Book Global Powers of Horror

Download or read book Global Powers of Horror written by Francois Debrix and published by Taylor & Francis. This book was released on 2016-12-19 with total page 148 pages. Available in PDF, EPUB and Kindle. Book excerpt: Global Powers of Horror examines contemporary regimes of horror, into horror’s intricacies, and into their deployment on and through human bodies and body parts. To track horror’s work, what horror decomposes and, perhaps, recomposes, Debrix goes beyond the idea of the integrality and integrity of the human body and it brings the focus on parts, pieces, or fragments of bodies and lives. Looking at horror’s production of bodily fragments, both against and beyond humanity, the book is also about horror’s own attempt at re-forming or re-creating matter, from the perspective of post-human, non-human, and inhuman fragmentation. Through several contemporary instances of dismantling of human bodies and pulverization of body parts, this book makes several interrelated theoretical contributions. It works with contemporary post-(geo)political figures of horror—faces of concentration camp dwellers, body parts of victims of terror attacks, the outcome of suicide bombings, graphic reports of beheadings, re-compositions of melted and mingled remnants of non-human and human matter after 9/11—to challenge regimes of terror and security that seek to forcefully and ideologically reaffirm a biopolitics and thanatopolitics of human life in order to anchor today’s often devastating deployments of the metaphysics of substance. Critically enabling one to see how security and terror form a (geo)political continuum of violent mobilization, utilization, and often destruction of human and non-human bodies and lives, this book will be of interest to graduates and scholars of bio politics, international relations and security studies.

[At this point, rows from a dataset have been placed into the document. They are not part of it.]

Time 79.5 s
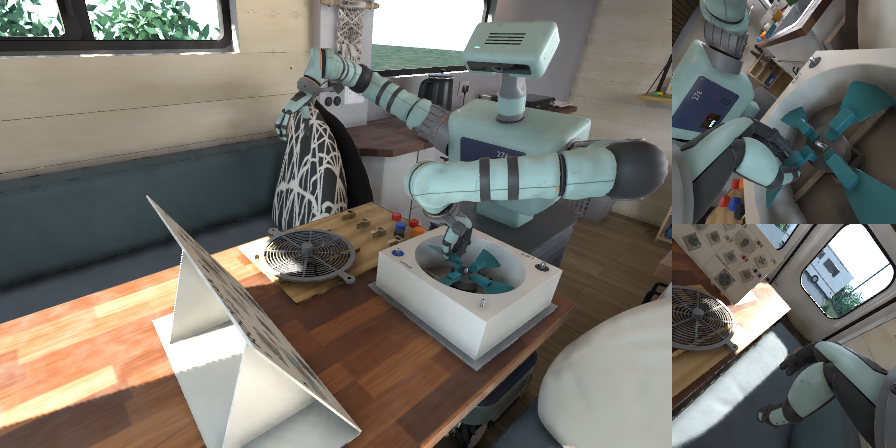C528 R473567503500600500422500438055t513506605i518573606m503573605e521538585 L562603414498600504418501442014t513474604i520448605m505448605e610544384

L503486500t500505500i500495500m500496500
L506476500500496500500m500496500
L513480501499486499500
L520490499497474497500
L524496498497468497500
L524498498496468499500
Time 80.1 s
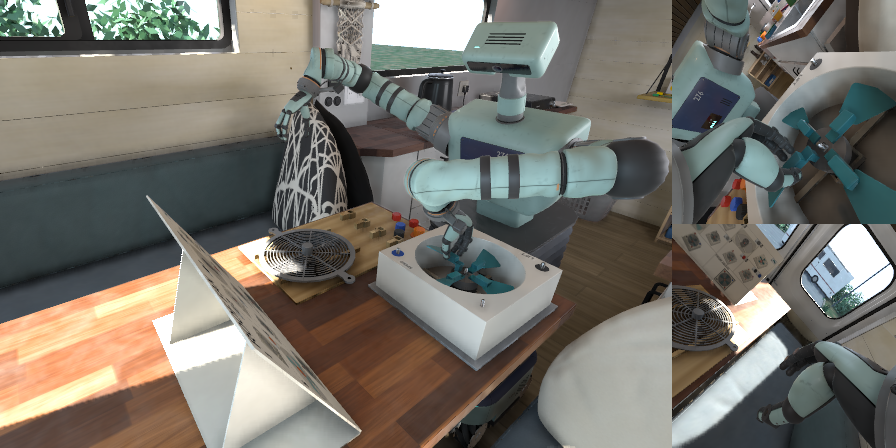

Book Spaces for the Sacred

    Book Details:
  • Author : Philip Sheldrake
  • Publisher : JHU Press
  • Release : 2001-01-31
  • ISBN : 9780801868610
  • Pages : 228 pages

Download or read book Spaces for the Sacred written by Philip Sheldrake and published by JHU Press. This book was released on 2001-01-31 with total page 228 pages. Available in PDF, EPUB and Kindle. Book excerpt: In Spaces for the Sacred, Philip Sheldrake brilliantly reveals the connection between our rootedness in the places we inhabit and the construction of our personal and religious identities. Based on the prestigious Hulsean Lectures he delivered at the University of Cambridge, Sheldrake's book examines the sacred narratives which derive from both overtly religious sites such as cathedrals, and secular ones, like the Millennium Dome, and it suggests how Christian theological and spiritual traditions may contribute creatively to current debates about place.